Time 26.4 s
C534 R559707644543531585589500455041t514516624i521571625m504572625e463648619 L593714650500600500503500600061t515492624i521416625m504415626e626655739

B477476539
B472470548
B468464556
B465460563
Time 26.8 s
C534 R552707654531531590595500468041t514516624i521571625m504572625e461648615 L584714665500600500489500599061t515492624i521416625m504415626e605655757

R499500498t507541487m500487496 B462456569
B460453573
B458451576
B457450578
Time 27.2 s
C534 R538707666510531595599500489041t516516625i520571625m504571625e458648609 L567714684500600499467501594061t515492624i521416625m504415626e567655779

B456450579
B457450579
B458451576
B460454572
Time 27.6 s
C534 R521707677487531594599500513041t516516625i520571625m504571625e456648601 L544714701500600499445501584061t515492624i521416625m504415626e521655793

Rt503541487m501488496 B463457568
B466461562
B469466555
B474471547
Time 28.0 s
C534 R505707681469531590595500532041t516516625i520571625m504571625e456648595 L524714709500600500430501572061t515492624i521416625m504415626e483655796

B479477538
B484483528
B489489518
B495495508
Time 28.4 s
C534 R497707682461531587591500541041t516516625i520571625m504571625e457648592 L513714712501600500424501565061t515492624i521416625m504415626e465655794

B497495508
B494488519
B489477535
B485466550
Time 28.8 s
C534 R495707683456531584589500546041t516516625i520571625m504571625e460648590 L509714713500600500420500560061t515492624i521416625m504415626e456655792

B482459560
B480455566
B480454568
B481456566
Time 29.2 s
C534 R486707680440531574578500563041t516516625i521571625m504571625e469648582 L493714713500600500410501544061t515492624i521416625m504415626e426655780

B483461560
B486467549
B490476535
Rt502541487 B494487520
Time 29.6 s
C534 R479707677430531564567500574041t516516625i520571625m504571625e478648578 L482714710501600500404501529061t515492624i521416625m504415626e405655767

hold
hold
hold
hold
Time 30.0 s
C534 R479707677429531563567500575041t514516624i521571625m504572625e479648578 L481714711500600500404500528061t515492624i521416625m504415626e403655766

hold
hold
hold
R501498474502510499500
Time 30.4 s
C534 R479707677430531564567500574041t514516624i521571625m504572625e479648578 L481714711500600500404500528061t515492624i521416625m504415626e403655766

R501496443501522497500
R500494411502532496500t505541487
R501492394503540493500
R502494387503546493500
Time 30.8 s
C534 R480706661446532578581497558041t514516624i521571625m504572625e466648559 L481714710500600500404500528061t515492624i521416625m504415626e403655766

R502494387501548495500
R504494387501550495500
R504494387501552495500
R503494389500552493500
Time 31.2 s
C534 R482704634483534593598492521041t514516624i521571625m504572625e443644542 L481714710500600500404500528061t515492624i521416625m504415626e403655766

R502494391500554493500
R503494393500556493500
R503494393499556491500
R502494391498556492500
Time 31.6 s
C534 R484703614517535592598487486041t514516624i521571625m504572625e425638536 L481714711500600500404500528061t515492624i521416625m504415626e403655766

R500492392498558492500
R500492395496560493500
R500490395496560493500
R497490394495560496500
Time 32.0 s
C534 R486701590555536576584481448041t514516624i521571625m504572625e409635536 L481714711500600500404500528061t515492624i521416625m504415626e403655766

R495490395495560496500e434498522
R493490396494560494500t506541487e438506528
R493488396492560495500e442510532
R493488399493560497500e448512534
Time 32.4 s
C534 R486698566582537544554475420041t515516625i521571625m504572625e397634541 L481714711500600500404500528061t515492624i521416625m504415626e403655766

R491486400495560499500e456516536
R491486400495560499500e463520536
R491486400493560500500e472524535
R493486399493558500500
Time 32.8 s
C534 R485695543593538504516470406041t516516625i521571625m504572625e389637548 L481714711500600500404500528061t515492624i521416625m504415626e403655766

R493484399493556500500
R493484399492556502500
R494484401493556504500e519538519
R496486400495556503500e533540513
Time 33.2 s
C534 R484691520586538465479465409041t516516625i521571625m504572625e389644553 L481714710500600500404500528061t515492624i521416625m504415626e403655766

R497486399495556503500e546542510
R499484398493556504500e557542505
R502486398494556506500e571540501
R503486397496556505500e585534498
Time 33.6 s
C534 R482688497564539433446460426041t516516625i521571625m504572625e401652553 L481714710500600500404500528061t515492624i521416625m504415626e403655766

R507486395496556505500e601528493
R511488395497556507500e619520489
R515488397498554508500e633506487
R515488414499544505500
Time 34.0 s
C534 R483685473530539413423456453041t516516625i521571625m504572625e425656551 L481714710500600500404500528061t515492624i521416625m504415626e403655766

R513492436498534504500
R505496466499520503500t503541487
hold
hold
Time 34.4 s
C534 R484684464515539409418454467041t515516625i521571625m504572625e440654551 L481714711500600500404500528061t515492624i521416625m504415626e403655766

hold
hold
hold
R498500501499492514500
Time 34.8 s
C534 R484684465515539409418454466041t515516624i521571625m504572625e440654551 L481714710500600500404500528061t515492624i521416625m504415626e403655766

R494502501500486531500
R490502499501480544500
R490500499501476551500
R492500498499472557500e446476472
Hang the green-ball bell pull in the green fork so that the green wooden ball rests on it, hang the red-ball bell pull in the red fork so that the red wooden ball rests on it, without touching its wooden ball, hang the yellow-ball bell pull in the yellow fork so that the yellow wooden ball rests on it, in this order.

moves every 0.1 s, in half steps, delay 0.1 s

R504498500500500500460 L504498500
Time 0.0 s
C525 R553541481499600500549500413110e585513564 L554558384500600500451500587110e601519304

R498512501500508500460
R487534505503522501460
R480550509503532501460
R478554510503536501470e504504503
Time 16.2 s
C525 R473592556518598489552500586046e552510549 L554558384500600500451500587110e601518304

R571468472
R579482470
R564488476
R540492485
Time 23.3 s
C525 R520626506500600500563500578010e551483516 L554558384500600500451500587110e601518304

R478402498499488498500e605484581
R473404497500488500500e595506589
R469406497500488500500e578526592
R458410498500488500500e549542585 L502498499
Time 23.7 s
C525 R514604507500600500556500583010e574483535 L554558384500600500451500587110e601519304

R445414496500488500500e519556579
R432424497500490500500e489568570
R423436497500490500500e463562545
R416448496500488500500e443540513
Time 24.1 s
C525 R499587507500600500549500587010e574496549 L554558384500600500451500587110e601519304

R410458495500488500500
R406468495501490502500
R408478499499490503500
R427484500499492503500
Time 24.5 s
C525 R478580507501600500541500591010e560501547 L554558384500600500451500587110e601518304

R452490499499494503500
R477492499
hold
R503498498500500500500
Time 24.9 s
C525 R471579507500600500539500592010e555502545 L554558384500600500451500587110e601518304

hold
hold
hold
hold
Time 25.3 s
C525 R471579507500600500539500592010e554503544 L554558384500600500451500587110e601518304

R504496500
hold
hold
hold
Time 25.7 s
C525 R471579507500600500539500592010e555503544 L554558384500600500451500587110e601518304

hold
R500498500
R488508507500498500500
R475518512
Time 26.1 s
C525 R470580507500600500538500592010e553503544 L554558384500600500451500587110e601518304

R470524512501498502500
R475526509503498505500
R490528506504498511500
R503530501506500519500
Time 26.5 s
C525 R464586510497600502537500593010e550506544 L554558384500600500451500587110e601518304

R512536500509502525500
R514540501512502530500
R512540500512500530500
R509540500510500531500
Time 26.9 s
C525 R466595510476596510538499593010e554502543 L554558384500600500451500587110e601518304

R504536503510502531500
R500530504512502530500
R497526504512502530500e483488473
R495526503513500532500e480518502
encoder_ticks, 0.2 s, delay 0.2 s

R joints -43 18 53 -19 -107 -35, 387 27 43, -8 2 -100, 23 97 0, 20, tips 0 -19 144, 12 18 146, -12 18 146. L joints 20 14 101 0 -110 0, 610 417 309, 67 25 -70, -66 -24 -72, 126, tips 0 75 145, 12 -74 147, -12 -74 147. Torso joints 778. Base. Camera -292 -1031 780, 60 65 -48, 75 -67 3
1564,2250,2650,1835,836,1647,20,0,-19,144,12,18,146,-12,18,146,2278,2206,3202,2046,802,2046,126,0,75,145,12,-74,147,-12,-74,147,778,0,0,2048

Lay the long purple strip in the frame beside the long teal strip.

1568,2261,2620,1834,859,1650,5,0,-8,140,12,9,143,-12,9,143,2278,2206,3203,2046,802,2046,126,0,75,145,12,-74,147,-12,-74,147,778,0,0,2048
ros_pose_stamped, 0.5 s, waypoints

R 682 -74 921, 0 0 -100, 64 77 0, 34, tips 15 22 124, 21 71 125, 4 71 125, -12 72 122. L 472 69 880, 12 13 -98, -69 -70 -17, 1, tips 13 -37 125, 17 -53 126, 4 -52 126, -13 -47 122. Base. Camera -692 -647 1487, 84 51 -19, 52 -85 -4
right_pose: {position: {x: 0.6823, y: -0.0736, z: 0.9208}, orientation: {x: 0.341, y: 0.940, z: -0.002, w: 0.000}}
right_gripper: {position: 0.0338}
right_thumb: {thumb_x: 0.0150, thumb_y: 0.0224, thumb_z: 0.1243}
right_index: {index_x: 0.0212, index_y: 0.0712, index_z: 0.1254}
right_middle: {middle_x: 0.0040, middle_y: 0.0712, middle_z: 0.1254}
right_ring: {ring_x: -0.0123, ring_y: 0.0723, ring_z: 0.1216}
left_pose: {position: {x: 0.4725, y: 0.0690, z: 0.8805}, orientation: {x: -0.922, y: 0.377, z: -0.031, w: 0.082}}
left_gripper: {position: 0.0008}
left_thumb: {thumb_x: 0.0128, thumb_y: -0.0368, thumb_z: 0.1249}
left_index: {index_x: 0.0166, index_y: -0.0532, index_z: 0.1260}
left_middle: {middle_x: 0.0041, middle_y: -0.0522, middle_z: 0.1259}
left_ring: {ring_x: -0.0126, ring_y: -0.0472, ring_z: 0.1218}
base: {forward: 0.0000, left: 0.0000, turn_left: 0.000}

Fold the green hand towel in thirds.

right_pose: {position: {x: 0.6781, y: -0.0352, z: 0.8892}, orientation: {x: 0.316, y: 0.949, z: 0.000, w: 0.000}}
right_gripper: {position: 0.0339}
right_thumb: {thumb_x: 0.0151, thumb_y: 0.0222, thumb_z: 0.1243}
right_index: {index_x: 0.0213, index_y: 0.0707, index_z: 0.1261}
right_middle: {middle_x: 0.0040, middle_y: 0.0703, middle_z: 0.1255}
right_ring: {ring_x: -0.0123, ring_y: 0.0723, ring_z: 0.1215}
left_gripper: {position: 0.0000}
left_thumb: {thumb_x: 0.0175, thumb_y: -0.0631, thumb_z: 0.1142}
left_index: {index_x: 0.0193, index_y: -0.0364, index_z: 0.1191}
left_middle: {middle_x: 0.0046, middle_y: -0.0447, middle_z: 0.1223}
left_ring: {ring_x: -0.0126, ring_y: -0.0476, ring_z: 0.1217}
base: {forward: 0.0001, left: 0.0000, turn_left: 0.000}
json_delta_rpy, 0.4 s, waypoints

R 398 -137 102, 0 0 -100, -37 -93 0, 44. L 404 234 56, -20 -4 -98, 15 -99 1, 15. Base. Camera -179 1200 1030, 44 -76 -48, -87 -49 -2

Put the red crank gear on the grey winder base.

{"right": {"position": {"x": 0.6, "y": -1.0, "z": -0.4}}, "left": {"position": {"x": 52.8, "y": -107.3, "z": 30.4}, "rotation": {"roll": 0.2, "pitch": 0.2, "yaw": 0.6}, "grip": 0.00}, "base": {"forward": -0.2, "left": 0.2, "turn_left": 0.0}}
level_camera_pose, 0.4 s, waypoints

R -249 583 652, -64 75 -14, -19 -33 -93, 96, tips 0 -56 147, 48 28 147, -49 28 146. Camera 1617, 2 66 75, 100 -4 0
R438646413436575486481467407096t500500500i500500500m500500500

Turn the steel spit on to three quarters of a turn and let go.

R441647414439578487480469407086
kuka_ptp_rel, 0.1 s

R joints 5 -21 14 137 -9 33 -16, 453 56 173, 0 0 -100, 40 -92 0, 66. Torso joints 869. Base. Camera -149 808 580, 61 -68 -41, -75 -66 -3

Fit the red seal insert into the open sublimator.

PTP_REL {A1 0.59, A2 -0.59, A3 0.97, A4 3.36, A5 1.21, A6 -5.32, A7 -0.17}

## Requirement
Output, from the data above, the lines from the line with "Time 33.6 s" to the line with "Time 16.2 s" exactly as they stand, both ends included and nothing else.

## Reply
Time 33.6 s
C534 R482688497564539433446460426041t516516625i521571625m504572625e401652553 L481714710500600500404500528061t515492624i521416625m504415626e403655766

R507486395496556505500e601528493
R511488395497556507500e619520489
R515488397498554508500e633506487
R515488414499544505500
Time 34.0 s
C534 R483685473530539413423456453041t516516625i521571625m504572625e425656551 L481714710500600500404500528061t515492624i521416625m504415626e403655766

R513492436498534504500
R505496466499520503500t503541487
hold
hold
Time 34.4 s
C534 R484684464515539409418454467041t515516625i521571625m504572625e440654551 L481714711500600500404500528061t515492624i521416625m504415626e403655766

hold
hold
hold
R498500501499492514500
Time 34.8 s
C534 R484684465515539409418454466041t515516624i521571625m504572625e440654551 L481714710500600500404500528061t515492624i521416625m504415626e403655766

R494502501500486531500
R490502499501480544500
R490500499501476551500
R492500498499472557500e446476472
Hang the green-ball bell pull in the green fork so that the green wooden ball rests on it, hang the red-ball bell pull in the red fork so that the red wooden ball rests on it, without touching its wooden ball, hang the yellow-ball bell pull in the yellow fork so that the yellow wooden ball rests on it, in this order.

moves every 0.1 s, in half steps, delay 0.1 s

R504498500500500500460 L504498500
Time 0.0 s
C525 R553541481499600500549500413110e585513564 L554558384500600500451500587110e601519304

R498512501500508500460
R487534505503522501460
R480550509503532501460
R478554510503536501470e504504503
Time 16.2 s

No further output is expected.